The rising cost of electricity will likely be the last nail in the coffin of hard disk drive proliferation in hyperscalers although the impending arrival of PLC (penta-level cell) technology and the absurdly low Terabyte price for SSD could play a role there.
Because just in case you were wondering, it’s all about enterprise customers, not end users and consumers like you and me.
Totally pure?
Pure Storage, of course, has a vested interest in moving and encouraging everyone to move beyond hard disk drives as it sells AFA (All Flash Array) storage, equipped with its own proprietary SSD called DFM (for Direct Flash Array).
It plans to introduce 300TB models by 2026 and I wouldn’t bet against a 600TB model coming by 2029. Over the past few years, observers may have noticed a trend; economies of scale means that it is hyperscalers - not the consumer market - that’s driving innovation in hard drives.
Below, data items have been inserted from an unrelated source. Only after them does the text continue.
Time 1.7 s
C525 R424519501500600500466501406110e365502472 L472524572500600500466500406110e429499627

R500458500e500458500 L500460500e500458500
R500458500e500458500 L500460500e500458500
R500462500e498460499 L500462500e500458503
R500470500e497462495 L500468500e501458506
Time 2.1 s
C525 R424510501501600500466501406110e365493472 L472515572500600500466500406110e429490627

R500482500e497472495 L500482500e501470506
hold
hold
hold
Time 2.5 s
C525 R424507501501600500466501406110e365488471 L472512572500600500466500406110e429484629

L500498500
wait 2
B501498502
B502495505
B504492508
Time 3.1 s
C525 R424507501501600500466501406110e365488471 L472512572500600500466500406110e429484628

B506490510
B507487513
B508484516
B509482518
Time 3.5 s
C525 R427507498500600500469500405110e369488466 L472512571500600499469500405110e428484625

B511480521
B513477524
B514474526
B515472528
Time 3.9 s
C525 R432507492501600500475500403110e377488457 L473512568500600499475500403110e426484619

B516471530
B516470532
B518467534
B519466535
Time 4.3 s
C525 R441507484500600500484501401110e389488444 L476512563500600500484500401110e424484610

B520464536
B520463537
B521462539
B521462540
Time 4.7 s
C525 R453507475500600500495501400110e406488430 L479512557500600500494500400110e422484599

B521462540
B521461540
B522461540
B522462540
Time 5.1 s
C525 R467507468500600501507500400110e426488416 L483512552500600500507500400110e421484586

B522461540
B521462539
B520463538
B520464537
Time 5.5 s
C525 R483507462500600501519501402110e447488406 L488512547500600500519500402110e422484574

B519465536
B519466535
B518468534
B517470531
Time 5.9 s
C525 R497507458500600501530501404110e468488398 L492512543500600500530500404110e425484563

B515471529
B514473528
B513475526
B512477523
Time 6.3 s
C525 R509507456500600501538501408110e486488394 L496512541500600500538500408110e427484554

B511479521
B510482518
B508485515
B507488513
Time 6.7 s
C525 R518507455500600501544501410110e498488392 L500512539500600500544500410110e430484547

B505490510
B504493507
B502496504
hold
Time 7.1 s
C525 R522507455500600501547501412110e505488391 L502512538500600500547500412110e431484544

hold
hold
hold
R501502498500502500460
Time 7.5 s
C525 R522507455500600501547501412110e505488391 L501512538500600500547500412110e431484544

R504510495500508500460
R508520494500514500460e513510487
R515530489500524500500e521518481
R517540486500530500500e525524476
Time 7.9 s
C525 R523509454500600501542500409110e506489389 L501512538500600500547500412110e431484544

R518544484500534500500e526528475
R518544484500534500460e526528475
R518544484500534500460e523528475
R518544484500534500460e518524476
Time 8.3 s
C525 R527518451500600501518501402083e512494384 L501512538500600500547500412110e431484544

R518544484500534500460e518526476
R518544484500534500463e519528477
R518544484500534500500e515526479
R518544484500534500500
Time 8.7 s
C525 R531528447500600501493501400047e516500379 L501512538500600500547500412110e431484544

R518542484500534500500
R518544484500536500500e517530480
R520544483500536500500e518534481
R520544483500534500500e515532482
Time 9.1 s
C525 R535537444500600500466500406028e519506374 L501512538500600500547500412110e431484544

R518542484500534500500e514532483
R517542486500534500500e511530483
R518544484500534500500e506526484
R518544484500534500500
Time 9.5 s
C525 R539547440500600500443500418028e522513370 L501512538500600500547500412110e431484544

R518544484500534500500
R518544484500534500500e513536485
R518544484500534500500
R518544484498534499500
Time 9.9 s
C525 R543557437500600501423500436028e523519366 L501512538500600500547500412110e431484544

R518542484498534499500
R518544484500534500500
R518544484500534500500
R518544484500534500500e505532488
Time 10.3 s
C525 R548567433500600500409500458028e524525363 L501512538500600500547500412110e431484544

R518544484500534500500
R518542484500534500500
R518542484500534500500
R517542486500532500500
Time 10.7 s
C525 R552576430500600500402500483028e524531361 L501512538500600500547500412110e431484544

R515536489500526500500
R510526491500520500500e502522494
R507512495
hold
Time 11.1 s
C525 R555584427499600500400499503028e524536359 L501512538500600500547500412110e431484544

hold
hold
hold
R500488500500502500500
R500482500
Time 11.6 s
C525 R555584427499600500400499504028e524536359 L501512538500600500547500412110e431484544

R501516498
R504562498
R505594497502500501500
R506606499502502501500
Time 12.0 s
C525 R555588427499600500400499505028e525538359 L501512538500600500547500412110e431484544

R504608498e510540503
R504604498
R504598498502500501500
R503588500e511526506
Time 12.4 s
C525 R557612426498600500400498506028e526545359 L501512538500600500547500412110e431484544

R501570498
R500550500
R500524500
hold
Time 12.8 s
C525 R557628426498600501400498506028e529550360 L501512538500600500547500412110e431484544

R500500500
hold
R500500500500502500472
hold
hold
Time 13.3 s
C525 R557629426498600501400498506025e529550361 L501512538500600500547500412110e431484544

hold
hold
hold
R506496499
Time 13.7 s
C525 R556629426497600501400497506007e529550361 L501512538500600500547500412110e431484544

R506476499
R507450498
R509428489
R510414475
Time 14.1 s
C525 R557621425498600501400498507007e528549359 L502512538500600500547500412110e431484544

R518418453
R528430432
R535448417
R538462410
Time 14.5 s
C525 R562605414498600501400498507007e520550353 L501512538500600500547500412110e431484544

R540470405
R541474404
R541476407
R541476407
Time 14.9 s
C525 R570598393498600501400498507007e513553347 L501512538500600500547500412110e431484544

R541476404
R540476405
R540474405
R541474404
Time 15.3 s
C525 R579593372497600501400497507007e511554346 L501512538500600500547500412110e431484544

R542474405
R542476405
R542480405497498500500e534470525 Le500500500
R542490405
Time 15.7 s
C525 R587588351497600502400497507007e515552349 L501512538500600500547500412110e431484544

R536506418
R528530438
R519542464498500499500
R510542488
That would explain why 2.5-inch hard drives have been stuck at 5TB for, well, seven years now while their 3.5-inch brethren have reached 30TB.
And as I noted in this article, the portable hard drives, the smaller ones (not external hard drives which use larger models), could disappear as early as next year as the average price of large internal SSDs continues to fall with no end in sight. Currently the cheapest 2TB SSD costs around $30 per TB compared to $25 for a 2TB portable HDD.
Consumers left lingering
Innovation in consumer hard drives has already stalled: Toshiba, one of the big three, doesn’t sell to customers while Seagate’s largest Barracuda drive, an 8TB model, was launched in 2017 (ed: Seagate launched the Firecuda, an 8TB hard drive for gamers, in 2022 but it’s likely a slightly modified version).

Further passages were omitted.